Crofab, like other antivenoms, is manufactured according to a standard process: the antivenom manufacturers of the milk rabbit and other venomous creatures for their venom, which they then inject in small harmless amounts to animals (here sheep, other horses). These animals make protective antibodies against the toxic components of venom, called venom. The manufacturers extract these antibodies from the animals' blood to target them against the venom, treat them, test them for quality and safety, then lyophilize and distribute them as an antivenom.

Although this is a simple process, relatively few people end up needing any kind of antivenom – less than 50,000 a year in the country. And that leads to high prices.
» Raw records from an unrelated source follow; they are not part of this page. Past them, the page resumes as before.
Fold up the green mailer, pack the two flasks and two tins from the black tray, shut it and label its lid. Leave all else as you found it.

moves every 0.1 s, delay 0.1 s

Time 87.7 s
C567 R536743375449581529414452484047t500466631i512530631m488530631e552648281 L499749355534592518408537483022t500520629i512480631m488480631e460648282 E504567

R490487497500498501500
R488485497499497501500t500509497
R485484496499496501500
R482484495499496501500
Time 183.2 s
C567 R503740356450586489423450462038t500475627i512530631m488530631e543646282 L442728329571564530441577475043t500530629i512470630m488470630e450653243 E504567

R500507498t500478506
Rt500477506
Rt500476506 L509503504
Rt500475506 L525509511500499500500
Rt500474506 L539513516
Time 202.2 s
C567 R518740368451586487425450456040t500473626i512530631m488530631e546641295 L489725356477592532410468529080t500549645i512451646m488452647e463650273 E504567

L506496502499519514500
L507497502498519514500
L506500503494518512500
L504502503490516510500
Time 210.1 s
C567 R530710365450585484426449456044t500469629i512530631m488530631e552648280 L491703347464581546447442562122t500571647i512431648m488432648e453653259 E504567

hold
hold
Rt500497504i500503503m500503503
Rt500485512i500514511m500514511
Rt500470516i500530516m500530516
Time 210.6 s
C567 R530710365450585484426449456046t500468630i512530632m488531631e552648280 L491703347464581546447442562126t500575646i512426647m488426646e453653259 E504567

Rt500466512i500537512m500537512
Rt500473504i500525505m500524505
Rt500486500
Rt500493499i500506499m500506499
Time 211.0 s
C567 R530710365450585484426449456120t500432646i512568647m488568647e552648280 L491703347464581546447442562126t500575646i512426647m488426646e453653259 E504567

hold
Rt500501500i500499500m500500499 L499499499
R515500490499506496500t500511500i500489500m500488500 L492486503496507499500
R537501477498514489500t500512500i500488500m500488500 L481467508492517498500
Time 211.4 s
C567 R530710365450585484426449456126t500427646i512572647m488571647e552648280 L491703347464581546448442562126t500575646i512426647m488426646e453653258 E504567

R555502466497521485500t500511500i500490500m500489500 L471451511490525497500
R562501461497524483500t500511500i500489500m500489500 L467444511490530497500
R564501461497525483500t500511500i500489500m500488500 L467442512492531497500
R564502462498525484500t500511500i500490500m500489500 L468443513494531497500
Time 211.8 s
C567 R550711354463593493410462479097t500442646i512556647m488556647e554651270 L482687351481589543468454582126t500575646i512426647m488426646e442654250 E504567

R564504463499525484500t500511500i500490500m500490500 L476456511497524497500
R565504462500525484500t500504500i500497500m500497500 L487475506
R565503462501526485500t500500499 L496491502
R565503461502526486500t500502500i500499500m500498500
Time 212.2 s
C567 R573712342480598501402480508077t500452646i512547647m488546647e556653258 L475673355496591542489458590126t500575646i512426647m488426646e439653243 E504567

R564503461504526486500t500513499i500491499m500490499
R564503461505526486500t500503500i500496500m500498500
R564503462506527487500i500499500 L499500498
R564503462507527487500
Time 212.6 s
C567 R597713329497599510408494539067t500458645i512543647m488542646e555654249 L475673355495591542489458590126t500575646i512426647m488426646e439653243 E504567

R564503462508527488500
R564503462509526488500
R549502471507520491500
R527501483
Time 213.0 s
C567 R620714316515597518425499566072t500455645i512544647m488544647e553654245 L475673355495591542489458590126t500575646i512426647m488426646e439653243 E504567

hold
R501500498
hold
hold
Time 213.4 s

"[W]When prices are set after the commercial approval of these lifesaving antidotes, the impact of development costs is magnified, as is the cost of bureaucracy and profit, "writes Dr. Leslie Boyer in a 2015 editorial on the subject. She is the founding director of the VIPER Institute (Institute of Immunochemistry, Pharmacology and Venom Emergency Response) at the University of Arizona Health Sciences Center in Tucson, which has contributed to the development of Crofab, among other antivenoms.

In his 2015 editorial, Boyer lamented the awards of an antivenom scorpion that his group also helped develop, ranging from $ 7,900 to $ 39,652 per bottle in the United States. A sister drug, meanwhile, costs only $ 100 in Mexico.

The staggering price difference is due to "the application of a for-profit drug development philosophy to the treatments that other countries place in the field of public health", she concluded.

When KHN interviewed St. Vincent-Evansville Hospital on the charges against Crofab, the hospital found that the family of the girl bitten by a snake did not have to pay for the note. The insurance covered the price of the antivenom. And finally, the family insurer negotiated the $ 67,957 antivenom bill at $ 44,092.87.

But, as KHN notes, such insurers' expenses help raise the price of premiums and health costs in general. The outlet also noted that the hospital has since dropped its load of Crofab. It is now $ 5,096.76 per bottle, compared with $ 16,989.25 previously. The price change comes as a result of the release in the United States of a Mexican antivirus product, called Anavip, in October, which has a list price of $ 1,220 per vial.